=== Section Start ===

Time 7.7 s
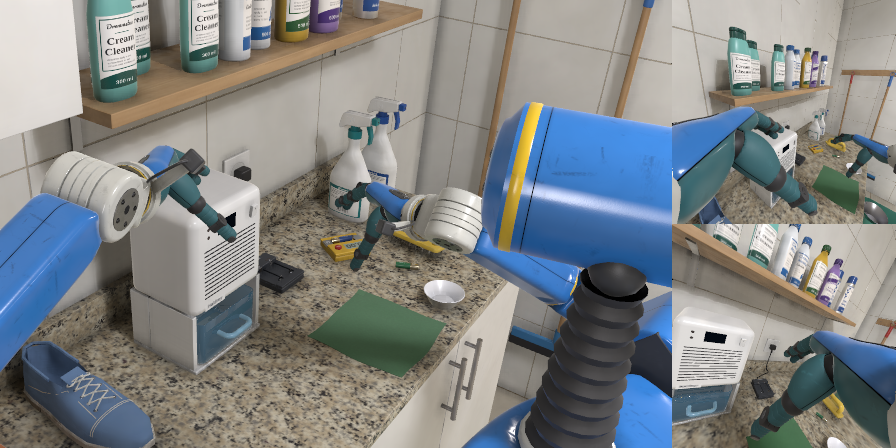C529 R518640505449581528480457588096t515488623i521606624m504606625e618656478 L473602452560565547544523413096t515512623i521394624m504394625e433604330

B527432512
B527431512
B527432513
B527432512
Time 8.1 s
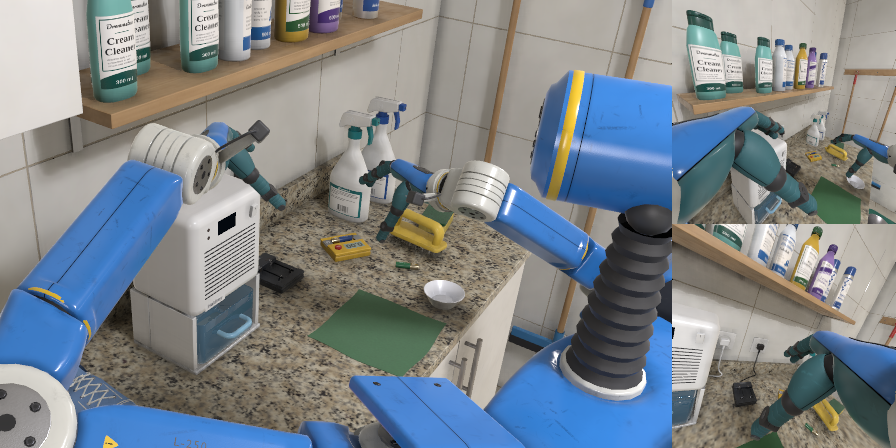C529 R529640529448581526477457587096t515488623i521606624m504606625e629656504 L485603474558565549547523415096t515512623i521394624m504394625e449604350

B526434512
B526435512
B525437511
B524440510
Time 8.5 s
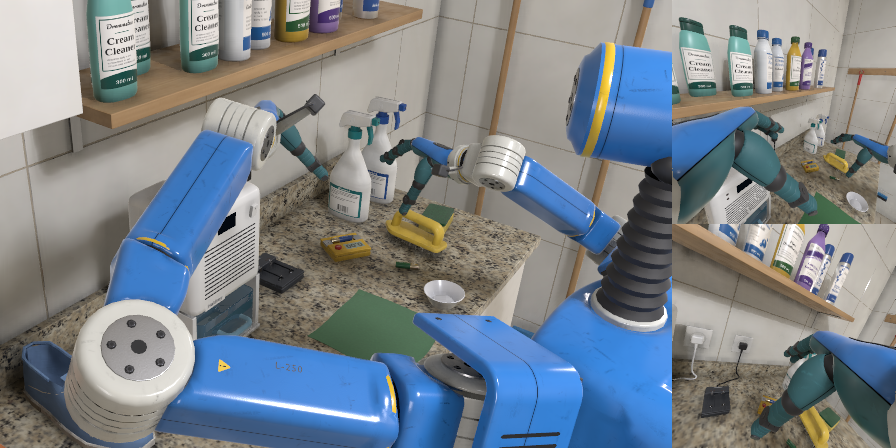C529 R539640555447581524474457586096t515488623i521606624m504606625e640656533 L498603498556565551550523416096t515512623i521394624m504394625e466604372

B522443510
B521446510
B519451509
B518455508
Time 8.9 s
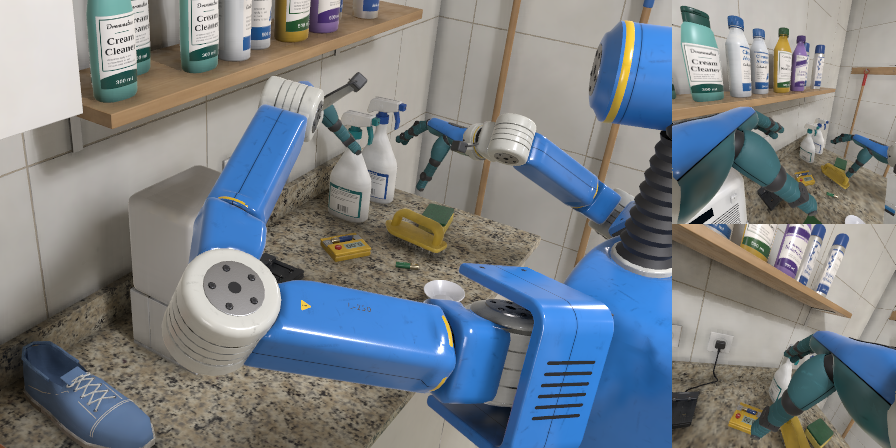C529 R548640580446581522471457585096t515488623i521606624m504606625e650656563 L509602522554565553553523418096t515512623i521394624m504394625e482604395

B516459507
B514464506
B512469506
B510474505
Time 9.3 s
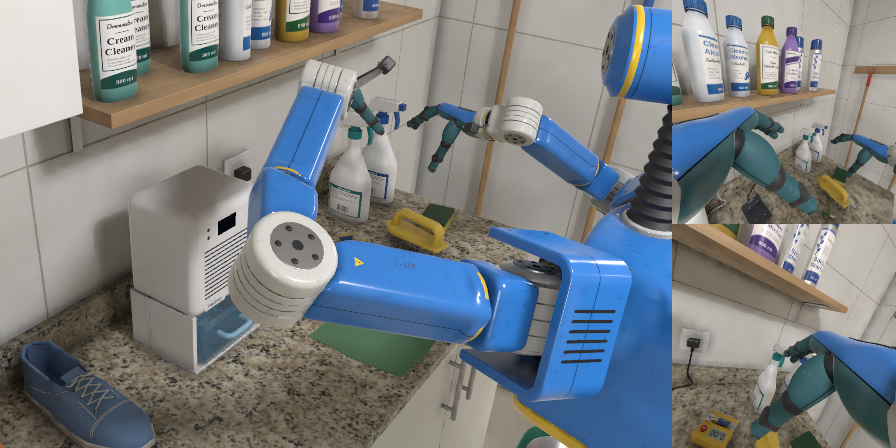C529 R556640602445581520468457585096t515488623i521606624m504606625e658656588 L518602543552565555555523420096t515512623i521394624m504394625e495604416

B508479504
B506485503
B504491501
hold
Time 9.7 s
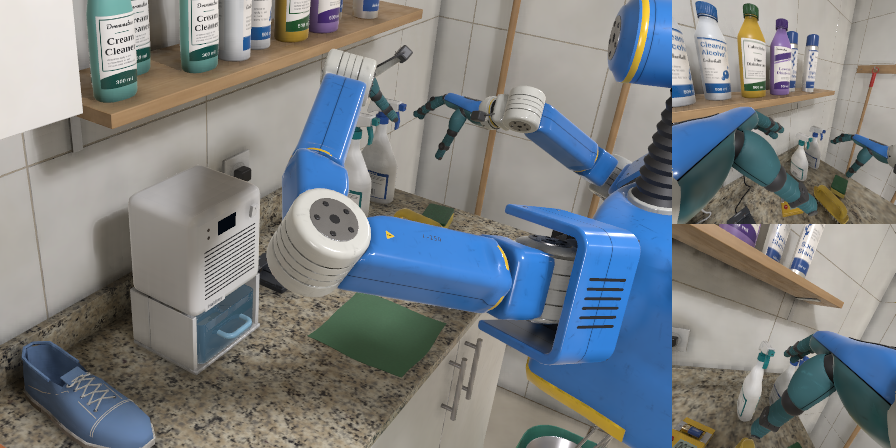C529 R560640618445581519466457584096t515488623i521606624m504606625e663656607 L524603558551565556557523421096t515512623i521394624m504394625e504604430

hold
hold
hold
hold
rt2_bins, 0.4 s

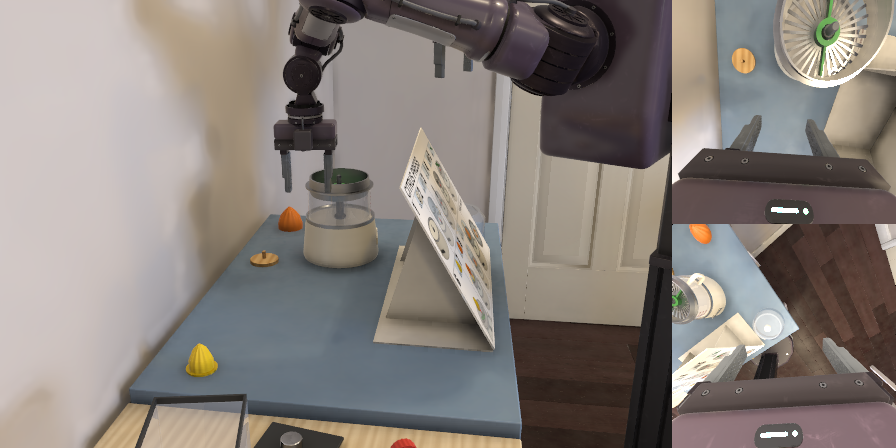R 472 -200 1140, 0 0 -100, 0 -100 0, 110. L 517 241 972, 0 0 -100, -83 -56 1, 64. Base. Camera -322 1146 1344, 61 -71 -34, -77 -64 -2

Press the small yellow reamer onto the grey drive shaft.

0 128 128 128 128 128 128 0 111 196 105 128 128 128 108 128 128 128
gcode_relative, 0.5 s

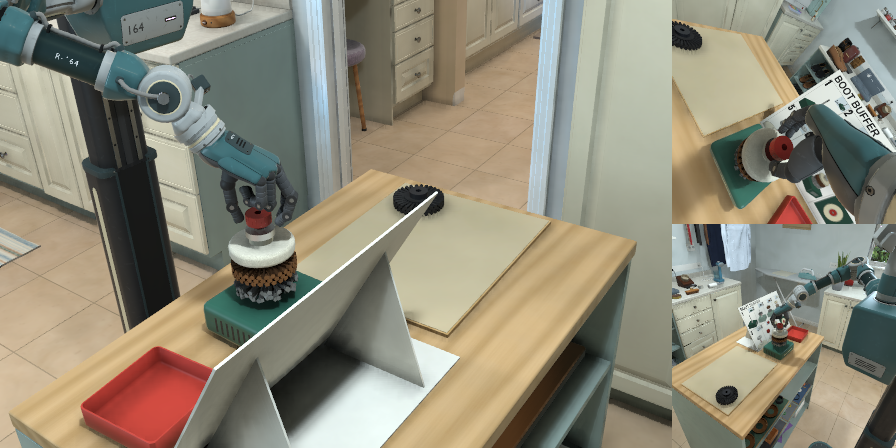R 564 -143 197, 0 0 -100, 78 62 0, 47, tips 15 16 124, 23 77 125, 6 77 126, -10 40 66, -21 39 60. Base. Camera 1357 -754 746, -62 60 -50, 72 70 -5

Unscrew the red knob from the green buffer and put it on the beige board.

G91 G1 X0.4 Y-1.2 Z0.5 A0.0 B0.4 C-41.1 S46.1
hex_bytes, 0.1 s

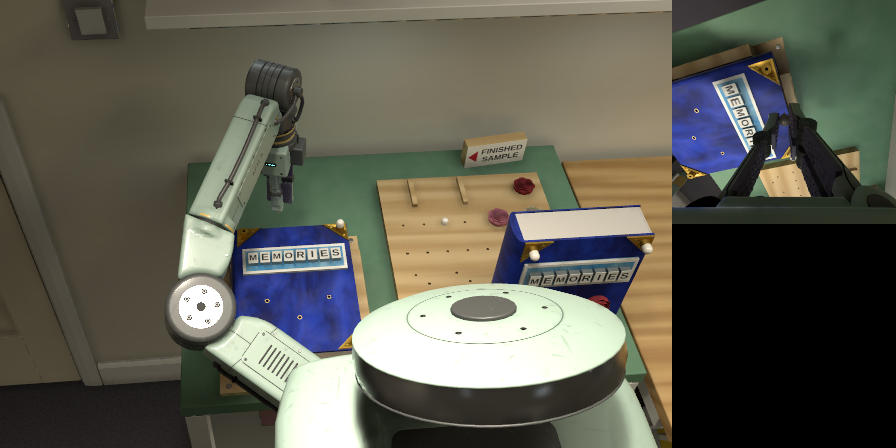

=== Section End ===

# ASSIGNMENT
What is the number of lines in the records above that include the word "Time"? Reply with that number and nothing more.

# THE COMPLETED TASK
6